2) Effects on contract balances
(a) Where the entity has already received advance consideration from the customer prior to satisfying its performance obligation(s), IFRS 15 requires a contract liability to be recognised. COVID-19 may result in delays in the entity performing in terms of the contract. In such instances, the entity continues to recognise a contract liability until such time that the entity is able to perform in terms of the contract. This will necessitate the entity updating its contract liability disclosures as required by paragraphs 116 118. It may also be necessary to revise estimates regarding any significant financing component (refer to the guidance on variable consideration above) if the contract is a long-term contract.
(b) Where the entity has partially performed under the contract by transferring goods or services promised, but has not yet invoiced the customer, the entity recognises a contract asset. Delays arising from COVID-19 may delay further performance. The entity should continue to recognise a contract asset until such time that it is able to complete its performance and invoice under the contract. The extent of revenue recognised would depend on the method of measuring progress applied in recognising revenue over time. The requirements of paragraphs 116 -118 insofar as they relate to contract asset disclosures should also be updated accordingly.
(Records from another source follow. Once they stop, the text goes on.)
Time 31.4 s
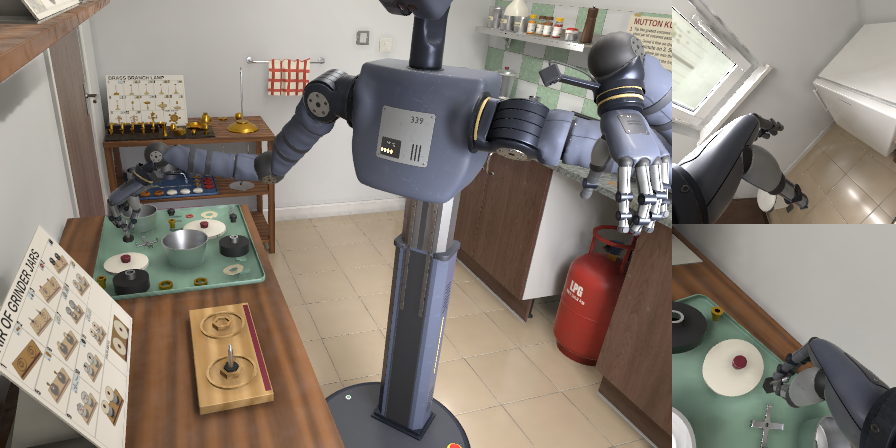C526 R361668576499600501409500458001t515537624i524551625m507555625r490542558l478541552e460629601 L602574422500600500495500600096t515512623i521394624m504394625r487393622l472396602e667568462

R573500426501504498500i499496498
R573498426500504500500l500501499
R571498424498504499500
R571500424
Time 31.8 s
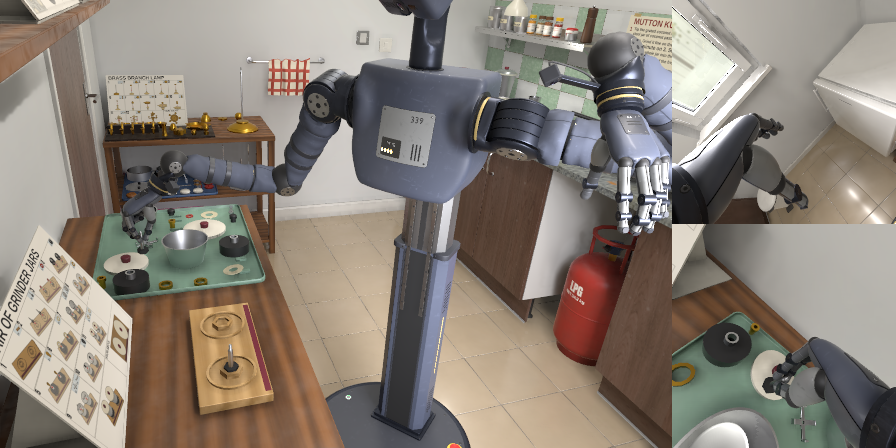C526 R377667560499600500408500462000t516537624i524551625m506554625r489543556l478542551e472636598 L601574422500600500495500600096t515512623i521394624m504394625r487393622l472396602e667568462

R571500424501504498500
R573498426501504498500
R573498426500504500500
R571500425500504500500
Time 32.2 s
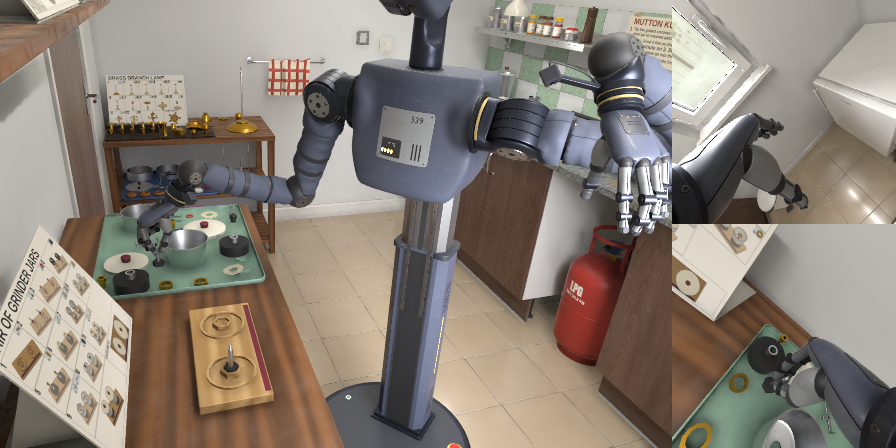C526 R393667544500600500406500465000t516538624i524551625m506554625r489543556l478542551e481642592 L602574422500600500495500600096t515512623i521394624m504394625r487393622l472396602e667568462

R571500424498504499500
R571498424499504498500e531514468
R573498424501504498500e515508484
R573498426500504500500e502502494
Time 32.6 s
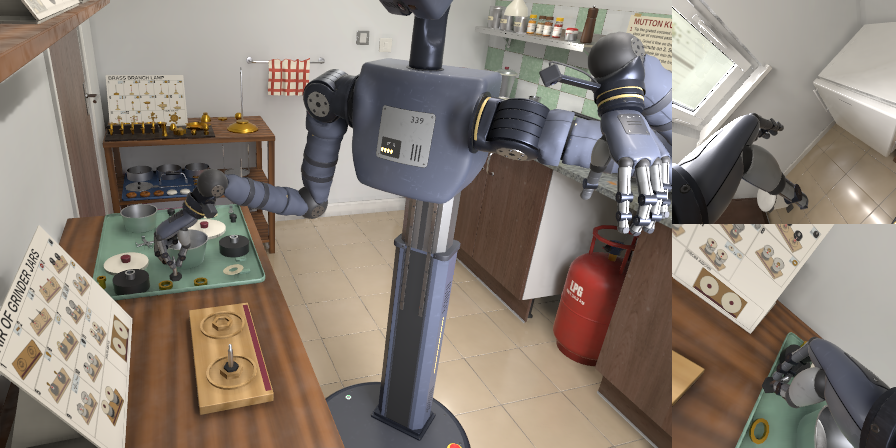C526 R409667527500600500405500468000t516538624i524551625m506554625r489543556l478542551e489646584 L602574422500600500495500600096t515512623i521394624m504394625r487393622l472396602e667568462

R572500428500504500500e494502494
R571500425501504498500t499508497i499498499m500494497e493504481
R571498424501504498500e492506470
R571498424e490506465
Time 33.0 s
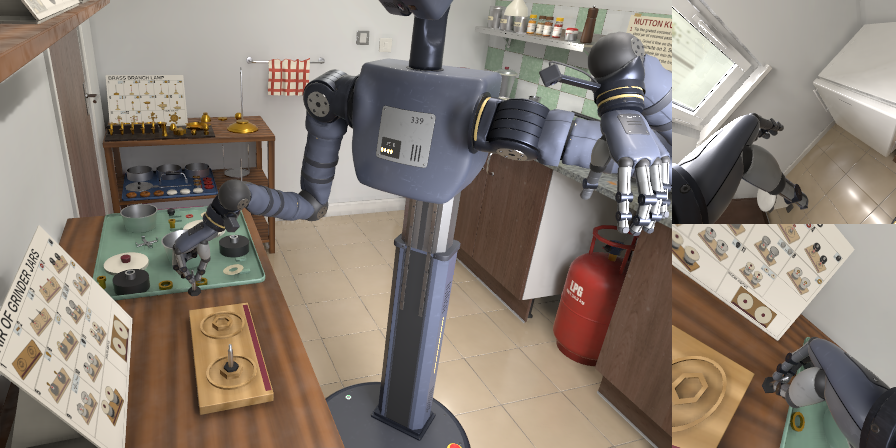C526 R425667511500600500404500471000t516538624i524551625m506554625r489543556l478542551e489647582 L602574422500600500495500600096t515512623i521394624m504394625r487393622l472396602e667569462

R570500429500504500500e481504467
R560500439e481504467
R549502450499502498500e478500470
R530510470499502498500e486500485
Contract assets are assessed for impairment in accordance with IFRS 9.
3) Onerous contracts. Revised estimates of penalties on a contract (refer to the guidance on variable consideration above) due to delayed or incomplete performance under a contract, may reduce the transaction price to the point where the unavoidable costs to fulfil the contract exceed the transaction price, i.e. the contract becomes loss-making, or onerous. SAICA’s Educational Material on Application of IFRS Standards in Light of the Coronavirus Disease (COVID-19) Uncertainty - Onerous contracts IAS 37 sets out the financial reporting considerations arising from COVID-19 for onerous contracts.
4) To determine whether the events linked to COVID-19 are adjusting or nonadjusting events, refer to SAICA’s Educational Material 1 - Application of IFRS Standards in Light of the Coronavirus Disease (COVID-19) Uncertainty - Events after the Reporting Period and Going Concern. Where the events are identified as adjusting, the guidance above should be applied. Where the events are nonadjusting, in terms of IAS 10 - Events after the Reporting Period paragraph 10 an entity shall not adjust the amounts recognised in its financial statements to reflect these events. If non-adjusting events after the reporting period are material, an entity shall disclose the nature of the event, and an estimate of its financial effect (which would involve the application of the above guidance) or a statement that such an estimate cannot be made.